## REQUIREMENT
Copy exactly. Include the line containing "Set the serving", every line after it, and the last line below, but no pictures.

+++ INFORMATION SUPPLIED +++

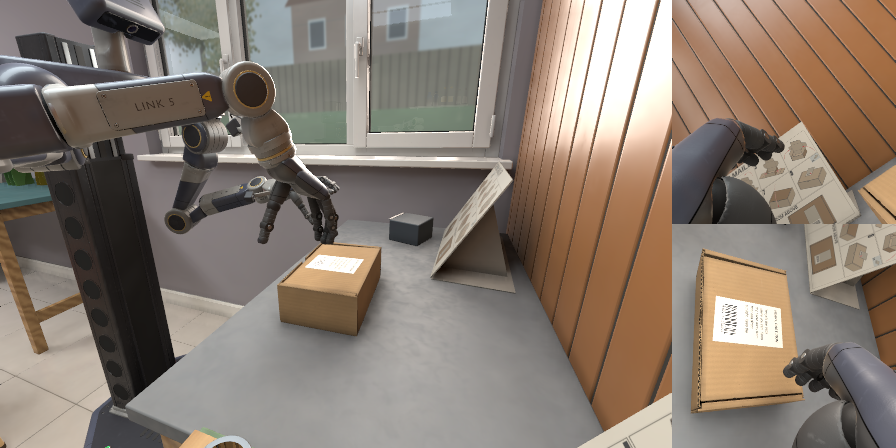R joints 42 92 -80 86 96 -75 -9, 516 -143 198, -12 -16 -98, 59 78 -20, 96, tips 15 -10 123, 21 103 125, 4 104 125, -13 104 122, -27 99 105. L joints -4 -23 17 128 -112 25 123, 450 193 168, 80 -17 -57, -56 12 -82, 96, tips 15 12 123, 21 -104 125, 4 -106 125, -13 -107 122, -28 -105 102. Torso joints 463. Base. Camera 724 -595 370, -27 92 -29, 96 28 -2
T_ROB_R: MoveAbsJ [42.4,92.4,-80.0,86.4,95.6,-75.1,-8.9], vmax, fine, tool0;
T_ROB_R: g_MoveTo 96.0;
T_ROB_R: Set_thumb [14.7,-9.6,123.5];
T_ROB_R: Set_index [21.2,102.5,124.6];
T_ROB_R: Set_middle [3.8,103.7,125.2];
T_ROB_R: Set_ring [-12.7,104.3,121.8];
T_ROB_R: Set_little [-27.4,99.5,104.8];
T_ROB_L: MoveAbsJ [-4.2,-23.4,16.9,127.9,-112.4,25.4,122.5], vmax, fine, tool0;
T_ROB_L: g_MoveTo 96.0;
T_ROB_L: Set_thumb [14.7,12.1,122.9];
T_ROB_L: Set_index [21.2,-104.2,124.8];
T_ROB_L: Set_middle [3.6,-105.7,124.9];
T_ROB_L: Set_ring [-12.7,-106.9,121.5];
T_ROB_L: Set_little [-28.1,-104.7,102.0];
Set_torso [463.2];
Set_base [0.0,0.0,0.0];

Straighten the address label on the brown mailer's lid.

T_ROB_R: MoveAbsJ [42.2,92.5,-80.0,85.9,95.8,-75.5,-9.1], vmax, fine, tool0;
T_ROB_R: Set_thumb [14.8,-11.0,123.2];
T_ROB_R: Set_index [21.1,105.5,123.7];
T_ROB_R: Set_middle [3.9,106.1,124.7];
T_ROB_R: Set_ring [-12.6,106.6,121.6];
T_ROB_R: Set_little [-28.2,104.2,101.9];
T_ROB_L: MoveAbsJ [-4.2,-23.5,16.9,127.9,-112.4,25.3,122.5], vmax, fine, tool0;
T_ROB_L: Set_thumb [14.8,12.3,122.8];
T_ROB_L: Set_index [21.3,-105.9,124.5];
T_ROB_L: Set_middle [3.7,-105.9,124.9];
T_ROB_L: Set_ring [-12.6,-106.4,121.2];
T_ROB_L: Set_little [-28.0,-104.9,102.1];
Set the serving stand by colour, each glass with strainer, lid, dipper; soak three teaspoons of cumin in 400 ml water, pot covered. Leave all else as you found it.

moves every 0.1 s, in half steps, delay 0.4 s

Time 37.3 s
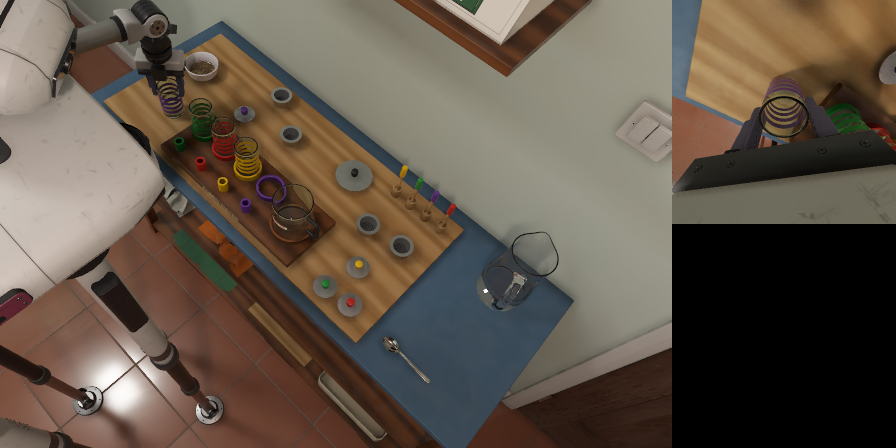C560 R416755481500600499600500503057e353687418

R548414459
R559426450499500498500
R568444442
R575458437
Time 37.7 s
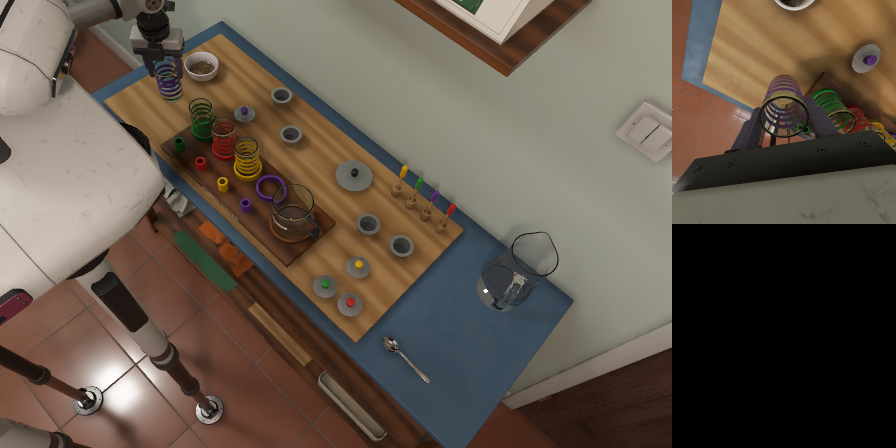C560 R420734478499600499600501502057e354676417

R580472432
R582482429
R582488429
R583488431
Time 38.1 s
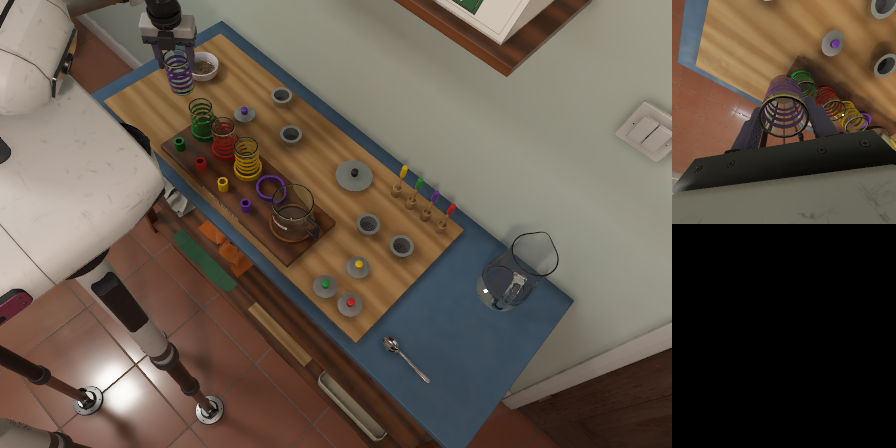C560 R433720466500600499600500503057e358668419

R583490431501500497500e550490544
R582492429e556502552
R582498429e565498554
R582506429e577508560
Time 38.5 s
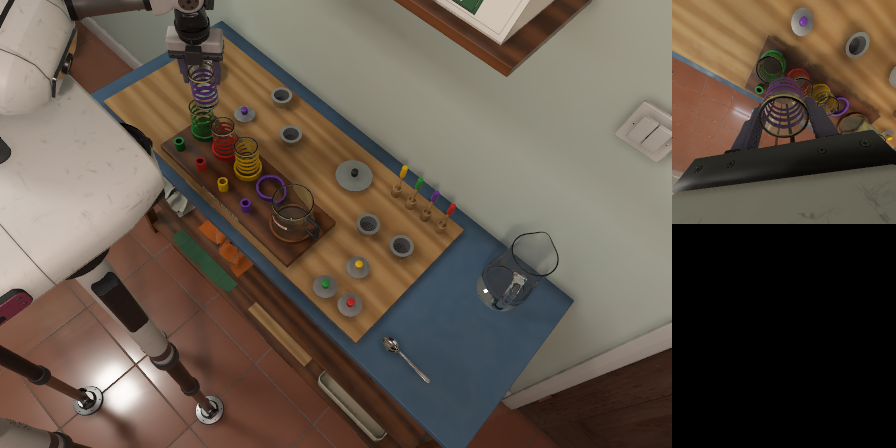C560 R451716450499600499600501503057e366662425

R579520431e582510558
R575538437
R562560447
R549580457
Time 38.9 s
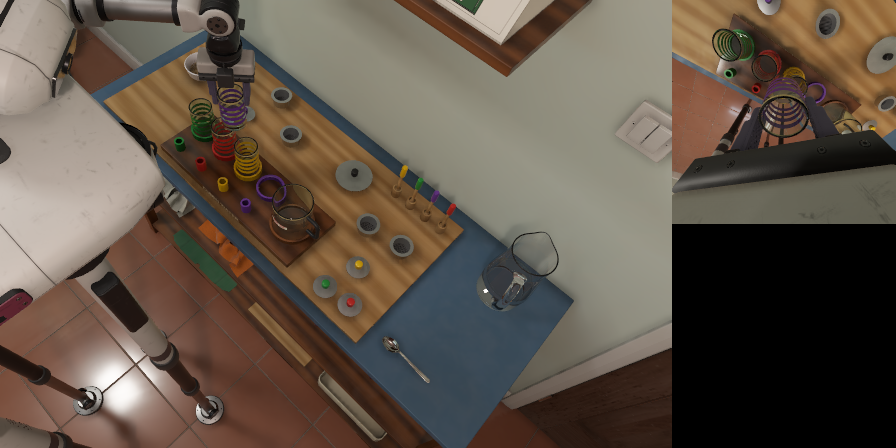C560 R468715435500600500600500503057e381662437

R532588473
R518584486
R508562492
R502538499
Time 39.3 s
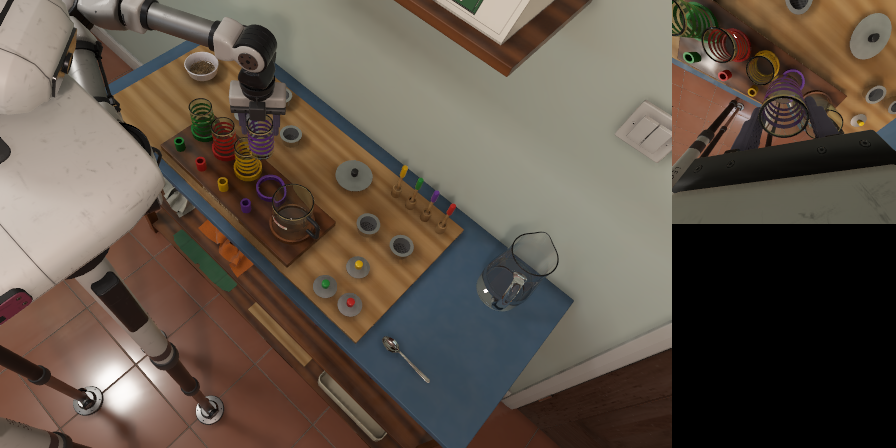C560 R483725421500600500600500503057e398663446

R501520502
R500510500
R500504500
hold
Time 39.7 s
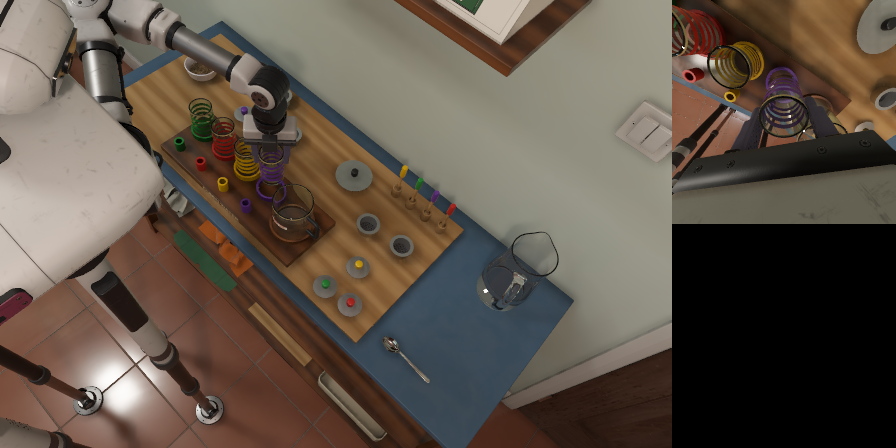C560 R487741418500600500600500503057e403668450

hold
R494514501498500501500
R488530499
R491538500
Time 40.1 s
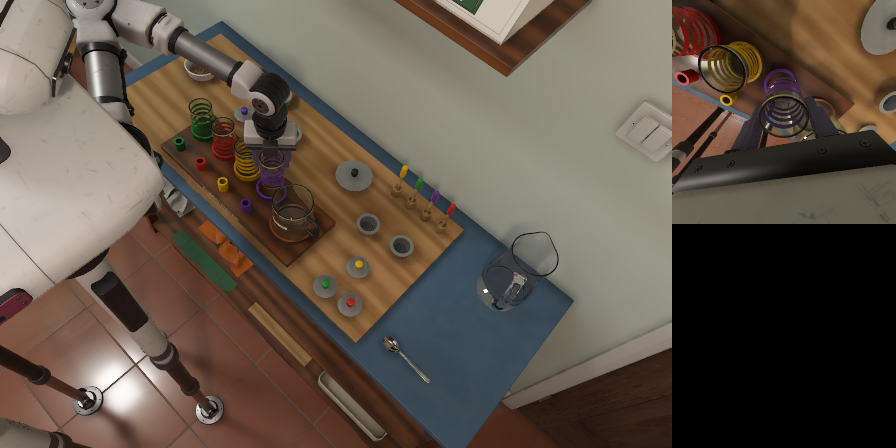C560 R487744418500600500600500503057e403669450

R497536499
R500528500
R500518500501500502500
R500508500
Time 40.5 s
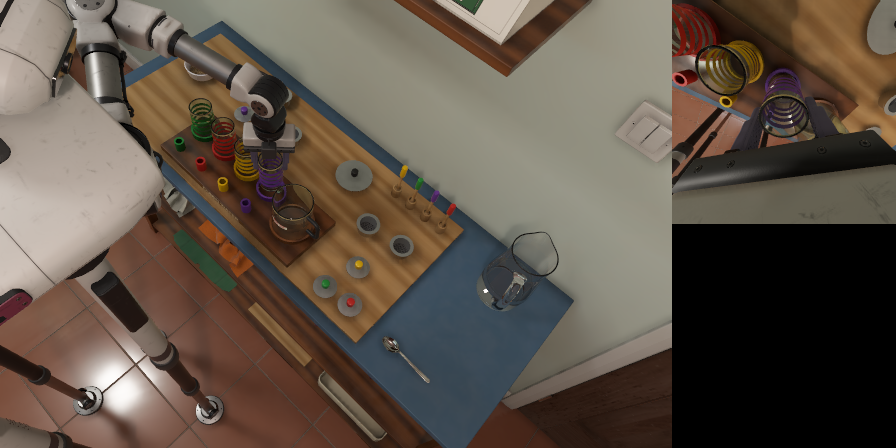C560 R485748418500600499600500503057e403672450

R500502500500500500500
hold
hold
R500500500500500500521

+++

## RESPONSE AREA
Set the serving stand by colour, each glass with strainer, lid, dipper; soak three teaspoons of cumin in 400 ml water, pot covered. Leave all else as you found it.

moves every 0.1 s, in half steps, delay 0.4 s

Time 37.3 s
C560 R416755481500600499600500503057e353687418

R548414459
R559426450499500498500
R568444442
R575458437
Time 37.7 s
C560 R420734478499600499600501502057e354676417

R580472432
R582482429
R582488429
R583488431
Time 38.1 s
C560 R433720466500600499600500503057e358668419

R583490431501500497500e550490544
R582492429e556502552
R582498429e565498554
R582506429e577508560
Time 38.5 s
C560 R451716450499600499600501503057e366662425

R579520431e582510558
R575538437
R562560447
R549580457
Time 38.9 s
C560 R468715435500600500600500503057e381662437

R532588473
R518584486
R508562492
R502538499
Time 39.3 s
C560 R483725421500600500600500503057e398663446

R501520502
R500510500
R500504500
hold
Time 39.7 s
C560 R487741418500600500600500503057e403668450

hold
R494514501498500501500
R488530499
R491538500
Time 40.1 s
C560 R487744418500600500600500503057e403669450

R497536499
R500528500
R500518500501500502500
R500508500
Time 40.5 s
C560 R485748418500600499600500503057e403672450

R500502500500500500500
hold
hold
R500500500500500500521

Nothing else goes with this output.